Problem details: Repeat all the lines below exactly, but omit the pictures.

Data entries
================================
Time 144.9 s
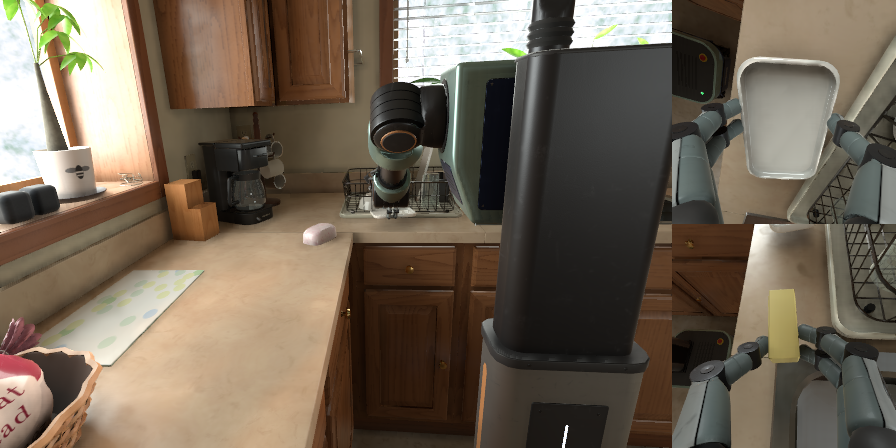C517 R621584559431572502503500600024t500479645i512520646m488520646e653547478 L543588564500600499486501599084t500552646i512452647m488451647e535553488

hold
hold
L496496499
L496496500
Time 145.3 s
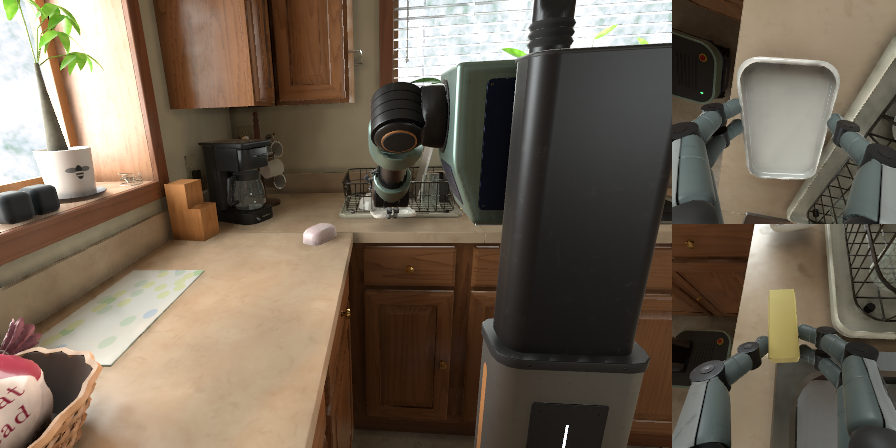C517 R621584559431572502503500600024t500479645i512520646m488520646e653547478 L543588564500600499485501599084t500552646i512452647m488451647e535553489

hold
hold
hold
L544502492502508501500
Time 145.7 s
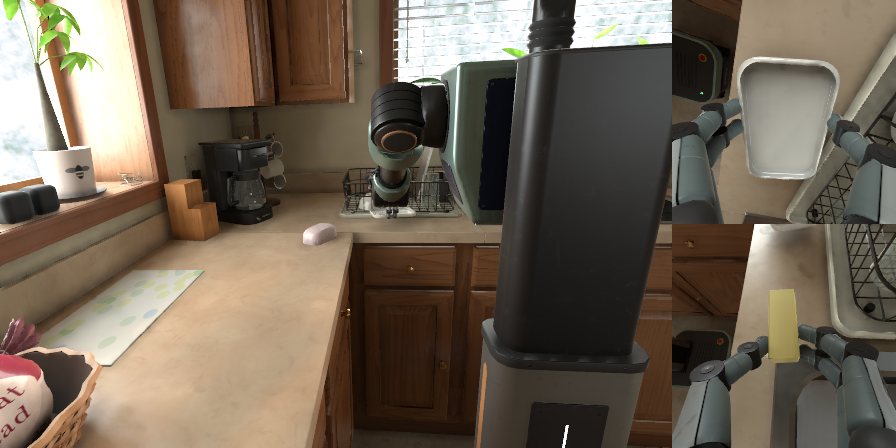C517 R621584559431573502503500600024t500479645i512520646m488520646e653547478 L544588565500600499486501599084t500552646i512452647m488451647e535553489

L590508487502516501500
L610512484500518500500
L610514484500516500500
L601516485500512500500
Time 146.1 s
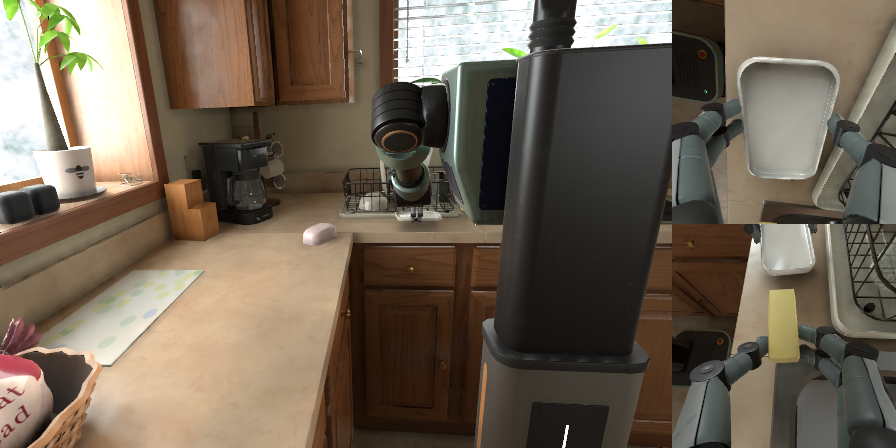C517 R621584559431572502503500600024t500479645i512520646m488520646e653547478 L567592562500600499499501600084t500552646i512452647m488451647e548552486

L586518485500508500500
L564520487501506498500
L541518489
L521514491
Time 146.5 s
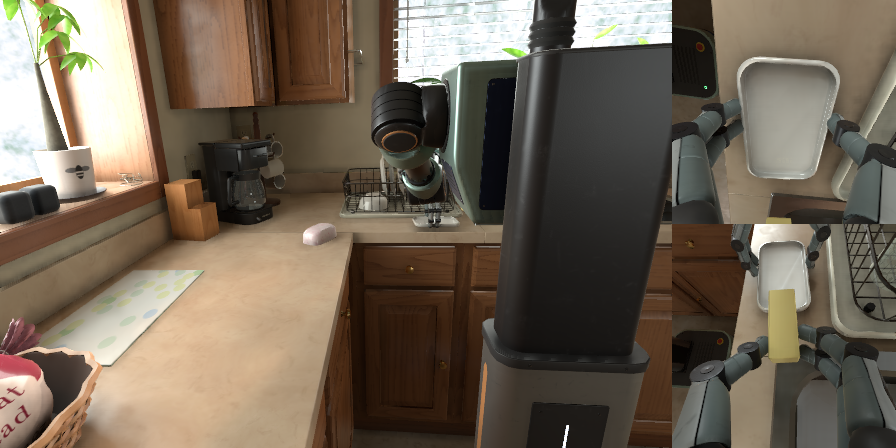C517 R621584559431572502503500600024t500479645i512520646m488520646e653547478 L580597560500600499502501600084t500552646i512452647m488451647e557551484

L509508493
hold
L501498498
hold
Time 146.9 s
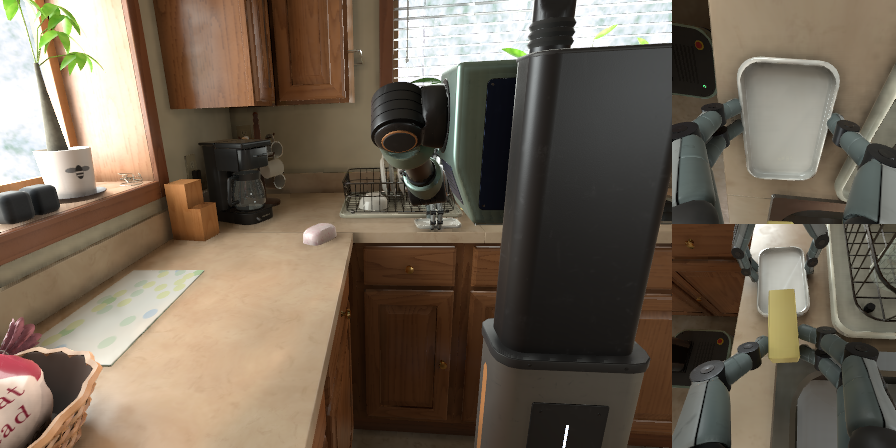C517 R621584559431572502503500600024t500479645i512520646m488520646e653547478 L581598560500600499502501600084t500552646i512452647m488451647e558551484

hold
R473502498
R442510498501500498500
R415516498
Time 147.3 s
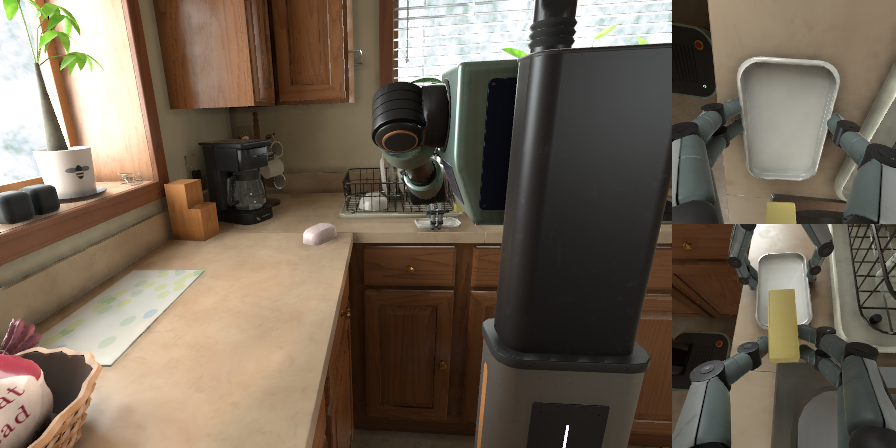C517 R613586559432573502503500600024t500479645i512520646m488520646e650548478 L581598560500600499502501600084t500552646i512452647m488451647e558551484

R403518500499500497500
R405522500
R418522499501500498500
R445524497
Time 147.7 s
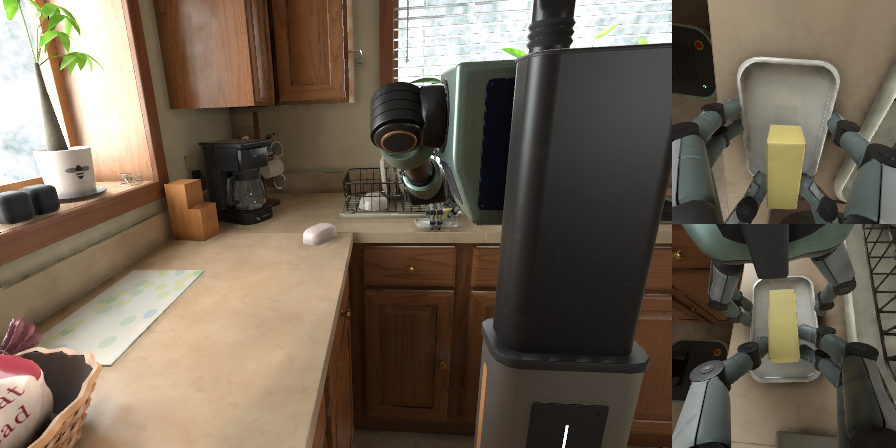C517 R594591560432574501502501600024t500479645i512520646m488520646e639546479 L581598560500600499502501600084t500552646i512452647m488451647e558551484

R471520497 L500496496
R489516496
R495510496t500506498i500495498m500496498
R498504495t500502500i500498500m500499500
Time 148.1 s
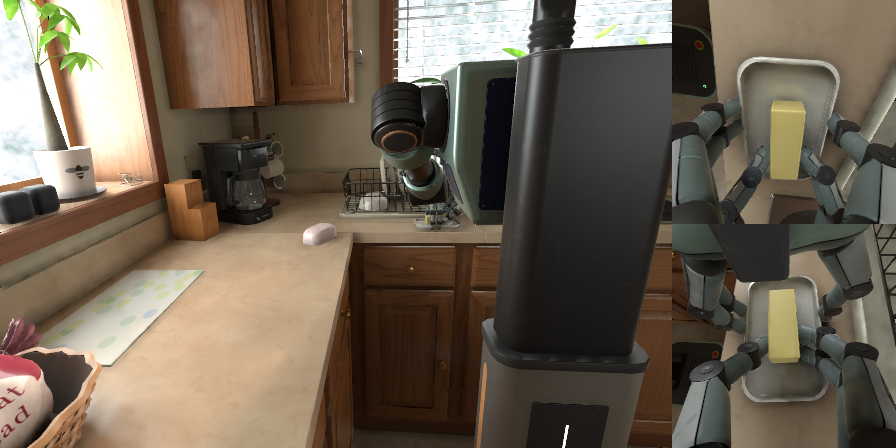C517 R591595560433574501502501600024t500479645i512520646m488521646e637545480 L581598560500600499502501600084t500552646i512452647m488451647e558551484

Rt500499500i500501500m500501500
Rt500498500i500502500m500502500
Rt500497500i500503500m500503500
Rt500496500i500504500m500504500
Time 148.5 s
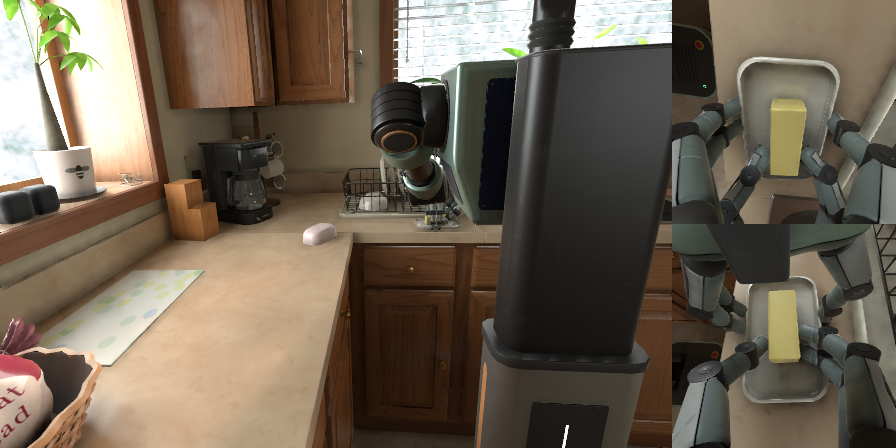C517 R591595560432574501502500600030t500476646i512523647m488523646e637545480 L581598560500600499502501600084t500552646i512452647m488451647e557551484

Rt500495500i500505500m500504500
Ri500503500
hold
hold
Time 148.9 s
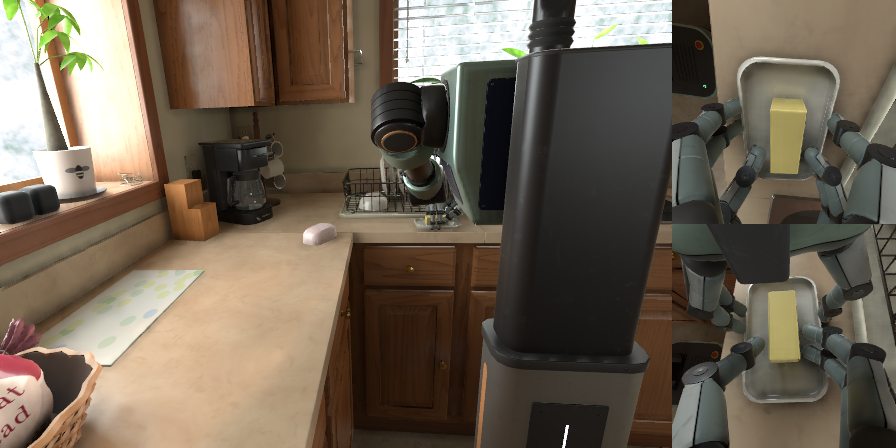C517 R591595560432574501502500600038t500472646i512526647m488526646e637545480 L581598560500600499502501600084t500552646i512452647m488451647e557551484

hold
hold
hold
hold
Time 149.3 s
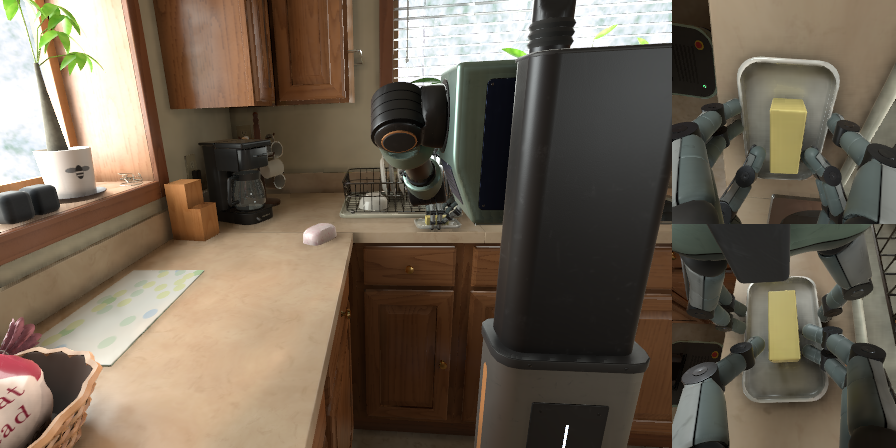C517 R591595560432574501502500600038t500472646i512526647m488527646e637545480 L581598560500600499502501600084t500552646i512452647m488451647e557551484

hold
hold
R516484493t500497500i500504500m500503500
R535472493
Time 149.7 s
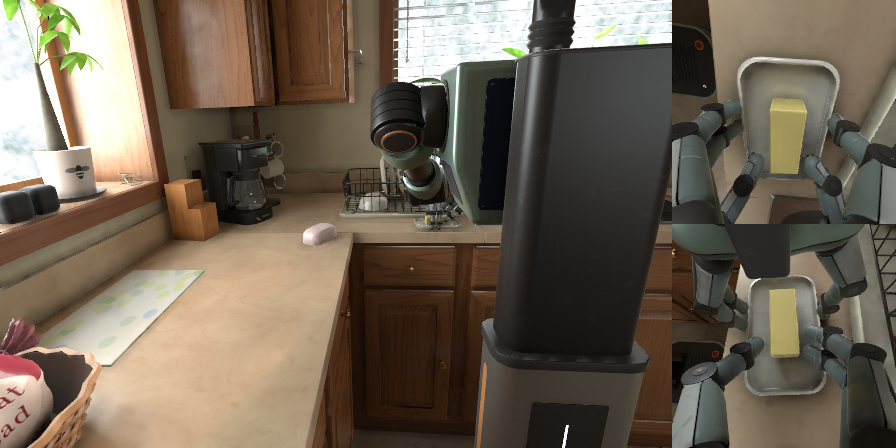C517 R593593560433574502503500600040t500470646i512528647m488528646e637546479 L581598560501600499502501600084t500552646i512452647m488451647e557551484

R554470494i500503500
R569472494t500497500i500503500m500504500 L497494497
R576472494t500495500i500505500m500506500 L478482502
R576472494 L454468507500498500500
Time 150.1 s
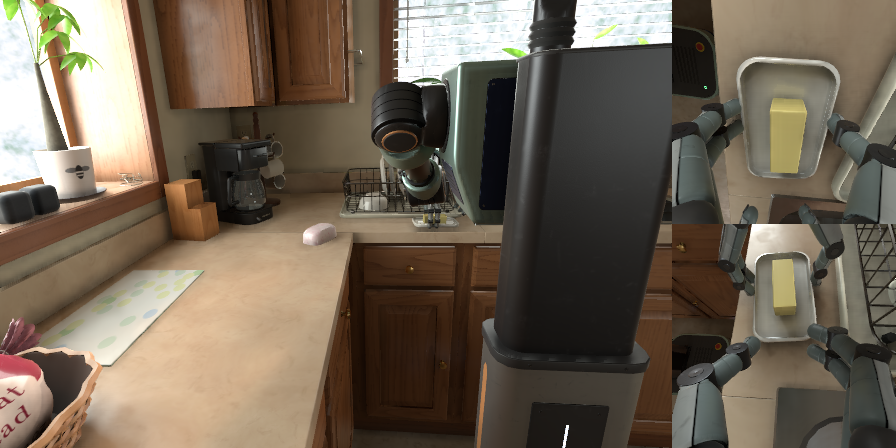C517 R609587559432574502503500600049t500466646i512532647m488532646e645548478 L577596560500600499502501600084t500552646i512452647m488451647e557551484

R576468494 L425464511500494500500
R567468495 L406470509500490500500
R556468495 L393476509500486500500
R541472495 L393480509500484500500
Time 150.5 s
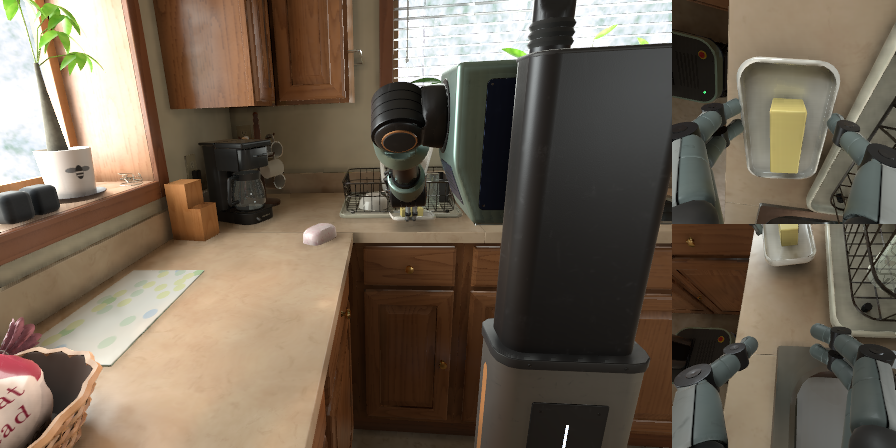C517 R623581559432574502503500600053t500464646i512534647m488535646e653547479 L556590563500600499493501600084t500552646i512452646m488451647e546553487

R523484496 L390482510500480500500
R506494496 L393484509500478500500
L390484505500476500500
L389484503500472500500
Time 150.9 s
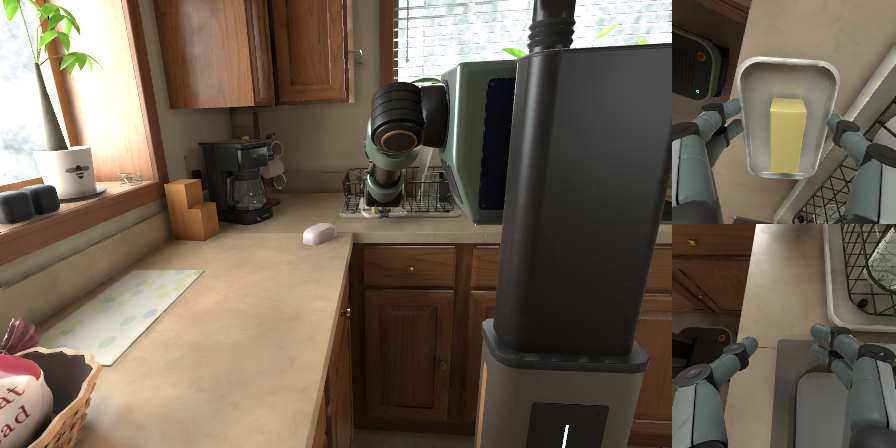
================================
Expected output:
Time 144.9 s
C517 R621584559431572502503500600024t500479645i512520646m488520646e653547478 L543588564500600499486501599084t500552646i512452647m488451647e535553488

hold
hold
L496496499
L496496500
Time 145.3 s
C517 R621584559431572502503500600024t500479645i512520646m488520646e653547478 L543588564500600499485501599084t500552646i512452647m488451647e535553489

hold
hold
hold
L544502492502508501500
Time 145.7 s
C517 R621584559431573502503500600024t500479645i512520646m488520646e653547478 L544588565500600499486501599084t500552646i512452647m488451647e535553489

L590508487502516501500
L610512484500518500500
L610514484500516500500
L601516485500512500500
Time 146.1 s
C517 R621584559431572502503500600024t500479645i512520646m488520646e653547478 L567592562500600499499501600084t500552646i512452647m488451647e548552486

L586518485500508500500
L564520487501506498500
L541518489
L521514491
Time 146.5 s
C517 R621584559431572502503500600024t500479645i512520646m488520646e653547478 L580597560500600499502501600084t500552646i512452647m488451647e557551484

L509508493
hold
L501498498
hold
Time 146.9 s
C517 R621584559431572502503500600024t500479645i512520646m488520646e653547478 L581598560500600499502501600084t500552646i512452647m488451647e558551484

hold
R473502498
R442510498501500498500
R415516498
Time 147.3 s
C517 R613586559432573502503500600024t500479645i512520646m488520646e650548478 L581598560500600499502501600084t500552646i512452647m488451647e558551484

R403518500499500497500
R405522500
R418522499501500498500
R445524497
Time 147.7 s
C517 R594591560432574501502501600024t500479645i512520646m488520646e639546479 L581598560500600499502501600084t500552646i512452647m488451647e558551484

R471520497 L500496496
R489516496
R495510496t500506498i500495498m500496498
R498504495t500502500i500498500m500499500
Time 148.1 s
C517 R591595560433574501502501600024t500479645i512520646m488521646e637545480 L581598560500600499502501600084t500552646i512452647m488451647e558551484

Rt500499500i500501500m500501500
Rt500498500i500502500m500502500
Rt500497500i500503500m500503500
Rt500496500i500504500m500504500
Time 148.5 s
C517 R591595560432574501502500600030t500476646i512523647m488523646e637545480 L581598560500600499502501600084t500552646i512452647m488451647e557551484

Rt500495500i500505500m500504500
Ri500503500
hold
hold
Time 148.9 s
C517 R591595560432574501502500600038t500472646i512526647m488526646e637545480 L581598560500600499502501600084t500552646i512452647m488451647e557551484

hold
hold
hold
hold
Time 149.3 s
C517 R591595560432574501502500600038t500472646i512526647m488527646e637545480 L581598560500600499502501600084t500552646i512452647m488451647e557551484

hold
hold
R516484493t500497500i500504500m500503500
R535472493
Time 149.7 s
C517 R593593560433574502503500600040t500470646i512528647m488528646e637546479 L581598560501600499502501600084t500552646i512452647m488451647e557551484

R554470494i500503500
R569472494t500497500i500503500m500504500 L497494497
R576472494t500495500i500505500m500506500 L478482502
R576472494 L454468507500498500500
Time 150.1 s
C517 R609587559432574502503500600049t500466646i512532647m488532646e645548478 L577596560500600499502501600084t500552646i512452647m488451647e557551484

R576468494 L425464511500494500500
R567468495 L406470509500490500500
R556468495 L393476509500486500500
R541472495 L393480509500484500500
Time 150.5 s
C517 R623581559432574502503500600053t500464646i512534647m488535646e653547479 L556590563500600499493501600084t500552646i512452646m488451647e546553487

R523484496 L390482510500480500500
R506494496 L393484509500478500500
L390484505500476500500
L389484503500472500500
Time 150.9 s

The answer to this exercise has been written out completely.